In Spain, there is little hanging out inside. To keep their beautiful buildings and their beautiful streets, their beautiful apartments have remained small. As a result, much hanging out with other people happens outside. It’s easy to be outside because it’s easy to know what to do; to be in Spain is to know how to fit everywhere here.
In contrast, a lot of daily life in the U.S is lived in private places, at people’s homes. To be in public in the U.S means encountering a ton of strangers doing all sorts of different things, following all sorts of cool, innovative unique ways of eating, socializing, working, and living.
One intimate aspect tidbit where this private/public difference showed up: In the U.S, a good host wants to know what you need and want. In Spain, good hosts welcome you into their world; their friends their restaurant+coffee shop+bars their families, and their summer family towns.

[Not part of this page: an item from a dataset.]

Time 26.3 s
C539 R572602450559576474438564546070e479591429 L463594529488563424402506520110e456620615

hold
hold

In Spain, everyone shares one main culture so everyone is closer. It’s a very high-trust society. During the first week in Europe, our kids were shaken, hugged, and kissed by so many adult strangers that they could not tell if they needed to call the police or dismiss everything they had learned at home and school regarding strangers. Once, I lost track of the kids for a second in a perfume store only to find some store clerks holding the kids by the neck to put some perfume on them. That image I think is an impossibility in the U.S.
Spaniards and Europeans at large seem to have a love/hate relationship with the U.S and U.S culture. I certainly heard a lot of shitting on the US on this trip.

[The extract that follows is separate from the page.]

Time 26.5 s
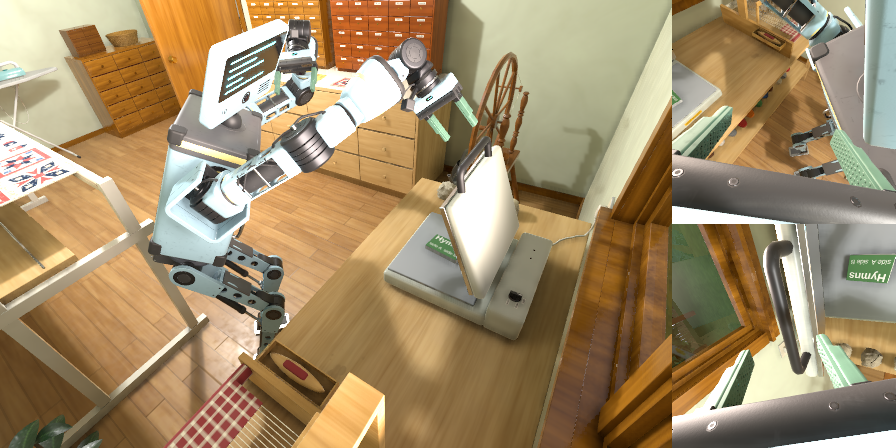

My snarky comeback was always this: Spain is a wonderful place as long as you have the US to give you the vaccines you need to don’t die in a pandemic. That usually does it.
And there is some truth to that; the U.S generative culture, the respect for individuals, their ideas and wants, and needs, is a factory for surprises and exceptions which often make the world better.
Europeans often think of the US as a mix of a torture chamber and some sort of greedy place, but in reality, U.S good fortune is the result of letting people be all that they can be, damn social norms, history, location, or anything else. Our public lives as a result are often fragmented, and difficult to navigate, but also as a result, we create new worlds, technologies, ideas, and products that the entire globe gets to use and enjoy. I guess there is a tradeoff for everything, the proverbial there is no free lunch maxim.
I do think Spain has reached the minimum material conditions that allow them to lead this life: with enough prosperity to provide universal healthcare, education, solid public transportation, amazing public spaces, and pensions upon retirement, maybe Spaniards do have enough and are ready to enjoy it.
They will let the colonization of Mars to the Americans, and hitch a ride when they can find a good use for it.